You can view the Penguicon 2007 schedule as it develops on the web, at

Google has a web service that lets you create or import spreadsheets, and you can assign viewing rights and editing rights to whoever you wish. I made one for the Penguicon event schedule, and have been dropping events into it whenever I think of an idea for a potential new one.

This version of the schedule isn't even a Beta release. It's an early developer's Alpha release of Penguicon 5.0's "source code". (By the way, that's not true of the Google Spreadsheets software, which so far has been completely bug-free for me.) There is a notice at the top, reading "ATTENTION: THIS SPREADSHEET IS A VERY EARLY DRAFT. MANY EVENTS ARE PLACED WHERE THEY ARE FOR LITTLE OR NO REASON, WHILE WE AWAIT DIFFERENT EVENTS TO FIT AROUND. COMMENTS WELCOME!" Anything appearing on this schedule is not necessarily a definite confirmation yet. But as I have said many times, it's my goal to get this set in wet plaster by the end of the year. In other words, by then it should be a functional but slightly buggy "Penguicon 5.0 Beta Release".

Viewing access is open to the world. Currently editing access is granted to the programming team, each of whom knows something about one of the topic tracks or guests of honor. If that describes you (and it's broad enough that if you're reading this, it probably does), please ask me to put you on the programming team!

Not only do I not go in for secrecy, I don't like bottlenecks of top-down permission either. If you want to do something at Penguicon, unless you're asking for money, the answer is probably "yes." (If it involves the budget, the head of programming can't just rubber-stamp it. Talk to the Conchair.) We've got a huge culture of volunteerism from both the computer and SF fandom sides, with people clamoring to be given permission to bring their own cool ideas to reality. I may not have all the web-based bells and whistles that I originally wanted for user-generated content, but other than to be a referree with distributing the rare spaces and times and peak hours, my job is still to get out of your way and let you shine.

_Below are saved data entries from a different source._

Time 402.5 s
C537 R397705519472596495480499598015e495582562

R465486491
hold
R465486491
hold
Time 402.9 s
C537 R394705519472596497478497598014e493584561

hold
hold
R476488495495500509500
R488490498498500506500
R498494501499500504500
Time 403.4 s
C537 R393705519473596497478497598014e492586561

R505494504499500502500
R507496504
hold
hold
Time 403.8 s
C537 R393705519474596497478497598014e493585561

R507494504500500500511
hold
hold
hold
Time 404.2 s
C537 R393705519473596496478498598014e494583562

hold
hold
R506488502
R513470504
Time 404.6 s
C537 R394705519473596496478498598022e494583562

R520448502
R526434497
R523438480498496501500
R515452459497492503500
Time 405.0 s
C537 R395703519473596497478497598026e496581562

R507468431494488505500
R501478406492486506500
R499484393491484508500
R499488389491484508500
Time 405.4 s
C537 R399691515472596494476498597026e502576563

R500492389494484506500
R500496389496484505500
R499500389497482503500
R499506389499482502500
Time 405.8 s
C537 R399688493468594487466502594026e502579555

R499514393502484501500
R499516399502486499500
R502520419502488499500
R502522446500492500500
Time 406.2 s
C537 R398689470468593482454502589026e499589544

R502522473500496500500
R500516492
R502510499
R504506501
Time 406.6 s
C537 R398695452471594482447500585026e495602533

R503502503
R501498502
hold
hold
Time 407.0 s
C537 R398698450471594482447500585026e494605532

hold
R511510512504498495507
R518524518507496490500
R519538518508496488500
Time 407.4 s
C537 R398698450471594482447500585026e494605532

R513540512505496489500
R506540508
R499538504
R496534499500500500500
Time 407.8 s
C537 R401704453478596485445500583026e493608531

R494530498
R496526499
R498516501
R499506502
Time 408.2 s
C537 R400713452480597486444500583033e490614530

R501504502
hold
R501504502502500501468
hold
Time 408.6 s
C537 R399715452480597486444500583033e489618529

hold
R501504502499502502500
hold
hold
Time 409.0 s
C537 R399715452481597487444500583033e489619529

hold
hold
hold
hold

One of the nice things about showing this to you is that you can let me know where you see conflicts between the events that you would most like to see. Of course it will be impossible to honor all requests, but we aim to please.

Sorry for the relative dearth of tech programming right now, but we still have more than seven months left. Never fear, our Head of Tech Programming, last year's Conchair Aaron Thul, is on the job. Once again ArsTechnica will be filling a room almost around the clock. UHACC told me at the last Penguicon they'll want to give presentations this year, too. In past years, at a certain point, the whole tech track would sort of spontaneously self-assemble out of dozens of independent volunteers. It could have been a little more organized. Now that tech-geek and extroverted people-person extraordinaire Aaron Thul is Head of Tech Programming, it will be a much more organized process to ensure we don't have too much of one tech topic, and make sure we have enough practical and not too much theoretical.